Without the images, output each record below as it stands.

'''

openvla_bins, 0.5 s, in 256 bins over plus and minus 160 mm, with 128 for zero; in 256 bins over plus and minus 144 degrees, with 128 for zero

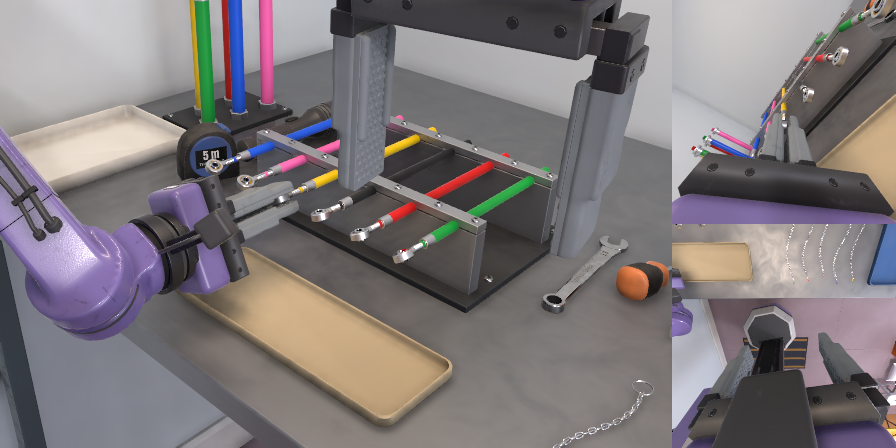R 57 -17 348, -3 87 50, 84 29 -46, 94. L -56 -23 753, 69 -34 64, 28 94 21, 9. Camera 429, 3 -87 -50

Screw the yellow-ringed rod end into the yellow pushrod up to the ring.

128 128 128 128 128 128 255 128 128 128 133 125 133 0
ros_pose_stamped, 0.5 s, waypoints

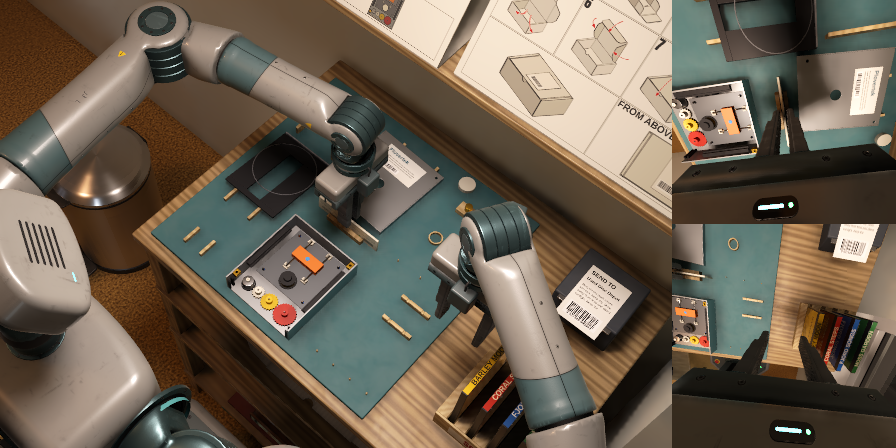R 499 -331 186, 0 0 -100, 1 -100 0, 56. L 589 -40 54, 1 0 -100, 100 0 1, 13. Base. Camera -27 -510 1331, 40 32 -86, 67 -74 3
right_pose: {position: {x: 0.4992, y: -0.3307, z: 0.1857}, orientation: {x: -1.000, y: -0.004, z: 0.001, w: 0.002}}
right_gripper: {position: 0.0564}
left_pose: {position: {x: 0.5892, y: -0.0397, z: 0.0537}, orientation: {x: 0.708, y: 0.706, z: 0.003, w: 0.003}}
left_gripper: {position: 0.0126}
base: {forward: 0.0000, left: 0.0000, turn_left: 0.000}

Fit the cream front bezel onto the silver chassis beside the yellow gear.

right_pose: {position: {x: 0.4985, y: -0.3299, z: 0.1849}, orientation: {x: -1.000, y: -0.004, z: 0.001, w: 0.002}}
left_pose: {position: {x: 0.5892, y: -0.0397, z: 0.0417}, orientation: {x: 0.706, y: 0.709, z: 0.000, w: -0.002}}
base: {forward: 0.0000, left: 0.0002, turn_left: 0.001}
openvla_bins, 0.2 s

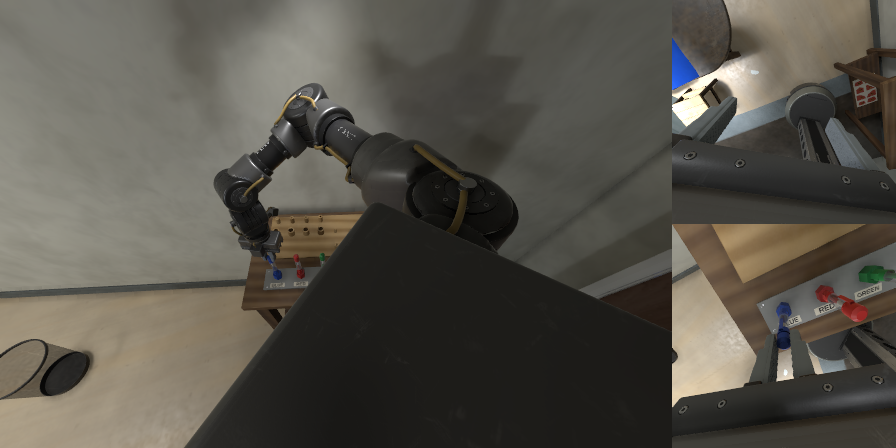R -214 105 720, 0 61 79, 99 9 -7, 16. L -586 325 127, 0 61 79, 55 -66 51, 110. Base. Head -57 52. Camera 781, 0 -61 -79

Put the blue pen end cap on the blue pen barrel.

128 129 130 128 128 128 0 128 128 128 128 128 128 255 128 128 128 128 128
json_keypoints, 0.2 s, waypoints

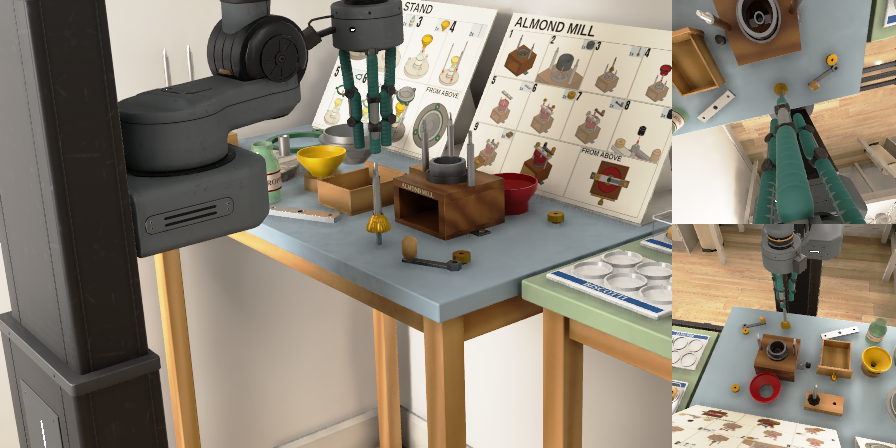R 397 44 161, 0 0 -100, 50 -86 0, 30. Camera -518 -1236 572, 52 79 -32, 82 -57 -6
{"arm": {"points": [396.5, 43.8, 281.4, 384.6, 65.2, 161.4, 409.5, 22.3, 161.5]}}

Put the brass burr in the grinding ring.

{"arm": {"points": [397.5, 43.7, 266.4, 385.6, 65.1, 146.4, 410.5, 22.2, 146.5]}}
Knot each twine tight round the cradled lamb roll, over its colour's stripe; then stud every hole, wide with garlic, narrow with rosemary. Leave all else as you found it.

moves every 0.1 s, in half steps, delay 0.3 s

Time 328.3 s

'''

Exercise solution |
openvla_bins, 0.5 s, in 256 bins over plus and minus 160 mm, with 128 for zero; in 256 bins over plus and minus 144 degrees, with 128 for zero

R 57 -17 348, -3 87 50, 84 29 -46, 94. L -56 -23 753, 69 -34 64, 28 94 21, 9. Camera 429, 3 -87 -50

Screw the yellow-ringed rod end into the yellow pushrod up to the ring.

128 128 128 128 128 128 255 128 128 128 133 125 133 0
ros_pose_stamped, 0.5 s, waypoints

R 499 -331 186, 0 0 -100, 1 -100 0, 56. L 589 -40 54, 1 0 -100, 100 0 1, 13. Base. Camera -27 -510 1331, 40 32 -86, 67 -74 3
right_pose: {position: {x: 0.4992, y: -0.3307, z: 0.1857}, orientation: {x: -1.000, y: -0.004, z: 0.001, w: 0.002}}
right_gripper: {position: 0.0564}
left_pose: {position: {x: 0.5892, y: -0.0397, z: 0.0537}, orientation: {x: 0.708, y: 0.706, z: 0.003, w: 0.003}}
left_gripper: {position: 0.0126}
base: {forward: 0.0000, left: 0.0000, turn_left: 0.000}

Fit the cream front bezel onto the silver chassis beside the yellow gear.

right_pose: {position: {x: 0.4985, y: -0.3299, z: 0.1849}, orientation: {x: -1.000, y: -0.004, z: 0.001, w: 0.002}}
left_pose: {position: {x: 0.5892, y: -0.0397, z: 0.0417}, orientation: {x: 0.706, y: 0.709, z: 0.000, w: -0.002}}
base: {forward: 0.0000, left: 0.0002, turn_left: 0.001}
openvla_bins, 0.2 s

R -214 105 720, 0 61 79, 99 9 -7, 16. L -586 325 127, 0 61 79, 55 -66 51, 110. Base. Head -57 52. Camera 781, 0 -61 -79

Put the blue pen end cap on the blue pen barrel.

128 129 130 128 128 128 0 128 128 128 128 128 128 255 128 128 128 128 128
json_keypoints, 0.2 s, waypoints

R 397 44 161, 0 0 -100, 50 -86 0, 30. Camera -518 -1236 572, 52 79 -32, 82 -57 -6
{"arm": {"points": [396.5, 43.8, 281.4, 384.6, 65.2, 161.4, 409.5, 22.3, 161.5]}}

Put the brass burr in the grinding ring.

{"arm": {"points": [397.5, 43.7, 266.4, 385.6, 65.1, 146.4, 410.5, 22.2, 146.5]}}
Knot each twine tight round the cradled lamb roll, over its colour's stripe; then stud every hole, wide with garlic, narrow with rosemary. Leave all else as you found it.

moves every 0.1 s, in half steps, delay 0.3 s

Time 328.3 s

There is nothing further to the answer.